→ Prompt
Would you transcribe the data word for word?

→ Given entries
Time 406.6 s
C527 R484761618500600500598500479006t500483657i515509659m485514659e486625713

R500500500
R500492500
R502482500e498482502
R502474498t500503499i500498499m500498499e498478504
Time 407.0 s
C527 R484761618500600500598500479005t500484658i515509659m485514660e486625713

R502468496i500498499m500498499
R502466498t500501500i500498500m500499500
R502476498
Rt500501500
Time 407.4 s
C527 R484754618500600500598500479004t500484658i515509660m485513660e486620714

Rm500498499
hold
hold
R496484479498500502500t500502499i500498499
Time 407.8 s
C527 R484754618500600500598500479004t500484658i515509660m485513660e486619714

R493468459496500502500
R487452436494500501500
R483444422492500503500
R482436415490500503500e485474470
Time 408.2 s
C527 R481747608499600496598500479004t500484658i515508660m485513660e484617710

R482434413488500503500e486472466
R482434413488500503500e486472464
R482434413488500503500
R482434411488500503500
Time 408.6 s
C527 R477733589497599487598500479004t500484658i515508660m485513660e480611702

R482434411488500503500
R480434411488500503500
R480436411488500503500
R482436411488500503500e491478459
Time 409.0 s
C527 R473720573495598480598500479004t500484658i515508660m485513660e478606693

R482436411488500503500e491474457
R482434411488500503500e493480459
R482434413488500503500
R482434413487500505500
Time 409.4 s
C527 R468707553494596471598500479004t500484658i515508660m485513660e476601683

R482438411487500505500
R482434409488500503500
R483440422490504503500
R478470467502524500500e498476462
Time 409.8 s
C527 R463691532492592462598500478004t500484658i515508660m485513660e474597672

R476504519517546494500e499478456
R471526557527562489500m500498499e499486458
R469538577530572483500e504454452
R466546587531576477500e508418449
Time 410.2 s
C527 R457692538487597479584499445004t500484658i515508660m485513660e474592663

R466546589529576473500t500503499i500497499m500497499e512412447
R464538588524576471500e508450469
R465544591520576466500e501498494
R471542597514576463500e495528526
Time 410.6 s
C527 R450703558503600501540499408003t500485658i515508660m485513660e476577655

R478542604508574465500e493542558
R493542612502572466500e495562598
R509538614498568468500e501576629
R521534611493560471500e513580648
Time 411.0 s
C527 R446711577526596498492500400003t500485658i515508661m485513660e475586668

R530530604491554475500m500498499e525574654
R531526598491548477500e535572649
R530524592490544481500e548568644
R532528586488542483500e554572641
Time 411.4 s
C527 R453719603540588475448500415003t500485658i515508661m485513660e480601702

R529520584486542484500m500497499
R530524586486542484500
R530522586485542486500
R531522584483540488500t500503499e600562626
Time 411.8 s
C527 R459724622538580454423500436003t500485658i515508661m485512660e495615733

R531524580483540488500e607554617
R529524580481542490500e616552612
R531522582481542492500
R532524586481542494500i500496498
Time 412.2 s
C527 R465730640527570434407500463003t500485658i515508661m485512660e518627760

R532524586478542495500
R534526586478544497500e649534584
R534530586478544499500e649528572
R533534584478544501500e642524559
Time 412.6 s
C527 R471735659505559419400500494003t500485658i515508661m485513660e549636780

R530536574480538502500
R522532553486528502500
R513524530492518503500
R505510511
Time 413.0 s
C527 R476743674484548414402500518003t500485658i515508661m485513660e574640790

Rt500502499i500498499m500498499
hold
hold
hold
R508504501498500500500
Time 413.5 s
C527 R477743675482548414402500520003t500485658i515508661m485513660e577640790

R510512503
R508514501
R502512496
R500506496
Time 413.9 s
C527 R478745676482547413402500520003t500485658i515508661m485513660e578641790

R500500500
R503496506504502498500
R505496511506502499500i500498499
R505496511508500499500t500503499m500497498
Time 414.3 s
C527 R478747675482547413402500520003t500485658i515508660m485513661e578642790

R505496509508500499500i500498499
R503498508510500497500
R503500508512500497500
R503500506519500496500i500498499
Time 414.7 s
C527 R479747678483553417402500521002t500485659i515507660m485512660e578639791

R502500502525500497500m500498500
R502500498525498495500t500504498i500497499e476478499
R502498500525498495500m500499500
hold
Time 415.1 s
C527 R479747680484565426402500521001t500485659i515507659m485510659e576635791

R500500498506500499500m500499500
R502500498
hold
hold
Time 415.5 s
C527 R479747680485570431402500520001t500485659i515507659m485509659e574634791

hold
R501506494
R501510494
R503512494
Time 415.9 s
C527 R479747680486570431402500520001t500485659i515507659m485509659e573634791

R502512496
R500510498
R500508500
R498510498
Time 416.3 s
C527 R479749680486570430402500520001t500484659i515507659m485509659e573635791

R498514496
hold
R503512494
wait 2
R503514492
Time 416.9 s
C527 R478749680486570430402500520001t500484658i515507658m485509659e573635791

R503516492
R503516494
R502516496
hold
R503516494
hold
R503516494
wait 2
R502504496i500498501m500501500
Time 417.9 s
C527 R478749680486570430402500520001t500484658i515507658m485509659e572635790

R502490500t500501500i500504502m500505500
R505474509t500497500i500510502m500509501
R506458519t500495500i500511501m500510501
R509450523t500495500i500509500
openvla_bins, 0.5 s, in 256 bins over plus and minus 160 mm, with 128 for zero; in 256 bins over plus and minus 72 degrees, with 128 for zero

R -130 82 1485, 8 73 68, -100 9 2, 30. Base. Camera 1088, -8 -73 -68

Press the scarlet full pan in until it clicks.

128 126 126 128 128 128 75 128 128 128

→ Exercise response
Time 406.6 s
C527 R484761618500600500598500479006t500483657i515509659m485514659e486625713

R500500500
R500492500
R502482500e498482502
R502474498t500503499i500498499m500498499e498478504
Time 407.0 s
C527 R484761618500600500598500479005t500484658i515509659m485514660e486625713

R502468496i500498499m500498499
R502466498t500501500i500498500m500499500
R502476498
Rt500501500
Time 407.4 s
C527 R484754618500600500598500479004t500484658i515509660m485513660e486620714

Rm500498499
hold
hold
R496484479498500502500t500502499i500498499
Time 407.8 s
C527 R484754618500600500598500479004t500484658i515509660m485513660e486619714

R493468459496500502500
R487452436494500501500
R483444422492500503500
R482436415490500503500e485474470
Time 408.2 s
C527 R481747608499600496598500479004t500484658i515508660m485513660e484617710

R482434413488500503500e486472466
R482434413488500503500e486472464
R482434413488500503500
R482434411488500503500
Time 408.6 s
C527 R477733589497599487598500479004t500484658i515508660m485513660e480611702

R482434411488500503500
R480434411488500503500
R480436411488500503500
R482436411488500503500e491478459
Time 409.0 s
C527 R473720573495598480598500479004t500484658i515508660m485513660e478606693

R482436411488500503500e491474457
R482434411488500503500e493480459
R482434413488500503500
R482434413487500505500
Time 409.4 s
C527 R468707553494596471598500479004t500484658i515508660m485513660e476601683

R482438411487500505500
R482434409488500503500
R483440422490504503500
R478470467502524500500e498476462
Time 409.8 s
C527 R463691532492592462598500478004t500484658i515508660m485513660e474597672

R476504519517546494500e499478456
R471526557527562489500m500498499e499486458
R469538577530572483500e504454452
R466546587531576477500e508418449
Time 410.2 s
C527 R457692538487597479584499445004t500484658i515508660m485513660e474592663

R466546589529576473500t500503499i500497499m500497499e512412447
R464538588524576471500e508450469
R465544591520576466500e501498494
R471542597514576463500e495528526
Time 410.6 s
C527 R450703558503600501540499408003t500485658i515508660m485513660e476577655

R478542604508574465500e493542558
R493542612502572466500e495562598
R509538614498568468500e501576629
R521534611493560471500e513580648
Time 411.0 s
C527 R446711577526596498492500400003t500485658i515508661m485513660e475586668

R530530604491554475500m500498499e525574654
R531526598491548477500e535572649
R530524592490544481500e548568644
R532528586488542483500e554572641
Time 411.4 s
C527 R453719603540588475448500415003t500485658i515508661m485513660e480601702

R529520584486542484500m500497499
R530524586486542484500
R530522586485542486500
R531522584483540488500t500503499e600562626
Time 411.8 s
C527 R459724622538580454423500436003t500485658i515508661m485512660e495615733

R531524580483540488500e607554617
R529524580481542490500e616552612
R531522582481542492500
R532524586481542494500i500496498
Time 412.2 s
C527 R465730640527570434407500463003t500485658i515508661m485512660e518627760

R532524586478542495500
R534526586478544497500e649534584
R534530586478544499500e649528572
R533534584478544501500e642524559
Time 412.6 s
C527 R471735659505559419400500494003t500485658i515508661m485513660e549636780

R530536574480538502500
R522532553486528502500
R513524530492518503500
R505510511
Time 413.0 s
C527 R476743674484548414402500518003t500485658i515508661m485513660e574640790

Rt500502499i500498499m500498499
hold
hold
hold
R508504501498500500500
Time 413.5 s
C527 R477743675482548414402500520003t500485658i515508661m485513660e577640790

R510512503
R508514501
R502512496
R500506496
Time 413.9 s
C527 R478745676482547413402500520003t500485658i515508661m485513660e578641790

R500500500
R503496506504502498500
R505496511506502499500i500498499
R505496511508500499500t500503499m500497498
Time 414.3 s
C527 R478747675482547413402500520003t500485658i515508660m485513661e578642790

R505496509508500499500i500498499
R503498508510500497500
R503500508512500497500
R503500506519500496500i500498499
Time 414.7 s
C527 R479747678483553417402500521002t500485659i515507660m485512660e578639791

R502500502525500497500m500498500
R502500498525498495500t500504498i500497499e476478499
R502498500525498495500m500499500
hold
Time 415.1 s
C527 R479747680484565426402500521001t500485659i515507659m485510659e576635791

R500500498506500499500m500499500
R502500498
hold
hold
Time 415.5 s
C527 R479747680485570431402500520001t500485659i515507659m485509659e574634791

hold
R501506494
R501510494
R503512494
Time 415.9 s
C527 R479747680486570431402500520001t500485659i515507659m485509659e573634791

R502512496
R500510498
R500508500
R498510498
Time 416.3 s
C527 R479749680486570430402500520001t500484659i515507659m485509659e573635791

R498514496
hold
R503512494
wait 2
R503514492
Time 416.9 s
C527 R478749680486570430402500520001t500484658i515507658m485509659e573635791

R503516492
R503516494
R502516496
hold
R503516494
hold
R503516494
wait 2
R502504496i500498501m500501500
Time 417.9 s
C527 R478749680486570430402500520001t500484658i515507658m485509659e572635790

R502490500t500501500i500504502m500505500
R505474509t500497500i500510502m500509501
R506458519t500495500i500511501m500510501
R509450523t500495500i500509500
openvla_bins, 0.5 s, in 256 bins over plus and minus 160 mm, with 128 for zero; in 256 bins over plus and minus 72 degrees, with 128 for zero

R -130 82 1485, 8 73 68, -100 9 2, 30. Base. Camera 1088, -8 -73 -68

Press the scarlet full pan in until it clicks.

128 126 126 128 128 128 75 128 128 128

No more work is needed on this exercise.